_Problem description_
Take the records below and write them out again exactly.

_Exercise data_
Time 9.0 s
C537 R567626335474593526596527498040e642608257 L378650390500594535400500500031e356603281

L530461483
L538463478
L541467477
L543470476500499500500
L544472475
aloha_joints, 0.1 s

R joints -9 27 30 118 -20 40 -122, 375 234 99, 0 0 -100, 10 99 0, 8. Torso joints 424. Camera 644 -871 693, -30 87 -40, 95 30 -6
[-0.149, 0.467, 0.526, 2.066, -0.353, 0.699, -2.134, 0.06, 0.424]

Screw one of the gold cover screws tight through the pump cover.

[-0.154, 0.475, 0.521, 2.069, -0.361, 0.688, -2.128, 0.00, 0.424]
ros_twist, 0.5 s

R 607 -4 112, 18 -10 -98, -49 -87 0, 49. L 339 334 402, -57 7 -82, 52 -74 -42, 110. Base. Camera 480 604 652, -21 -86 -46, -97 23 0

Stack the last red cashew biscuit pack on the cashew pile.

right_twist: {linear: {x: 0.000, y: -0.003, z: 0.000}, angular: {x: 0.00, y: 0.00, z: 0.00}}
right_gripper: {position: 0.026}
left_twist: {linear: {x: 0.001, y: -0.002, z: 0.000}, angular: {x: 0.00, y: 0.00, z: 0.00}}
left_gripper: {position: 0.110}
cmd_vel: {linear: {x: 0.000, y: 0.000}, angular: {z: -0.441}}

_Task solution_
Time 9.0 s
C537 R567626335474593526596527498040e642608257 L378650390500594535400500500031e356603281

L530461483
L538463478
L541467477
L543470476500499500500
L544472475
aloha_joints, 0.1 s

R joints -9 27 30 118 -20 40 -122, 375 234 99, 0 0 -100, 10 99 0, 8. Torso joints 424. Camera 644 -871 693, -30 87 -40, 95 30 -6
[-0.149, 0.467, 0.526, 2.066, -0.353, 0.699, -2.134, 0.06, 0.424]

Screw one of the gold cover screws tight through the pump cover.

[-0.154, 0.475, 0.521, 2.069, -0.361, 0.688, -2.128, 0.00, 0.424]
ros_twist, 0.5 s

R 607 -4 112, 18 -10 -98, -49 -87 0, 49. L 339 334 402, -57 7 -82, 52 -74 -42, 110. Base. Camera 480 604 652, -21 -86 -46, -97 23 0

Stack the last red cashew biscuit pack on the cashew pile.

right_twist: {linear: {x: 0.000, y: -0.003, z: 0.000}, angular: {x: 0.00, y: 0.00, z: 0.00}}
right_gripper: {position: 0.026}
left_twist: {linear: {x: 0.001, y: -0.002, z: 0.000}, angular: {x: 0.00, y: 0.00, z: 0.00}}
left_gripper: {position: 0.110}
cmd_vel: {linear: {x: 0.000, y: 0.000}, angular: {z: -0.441}}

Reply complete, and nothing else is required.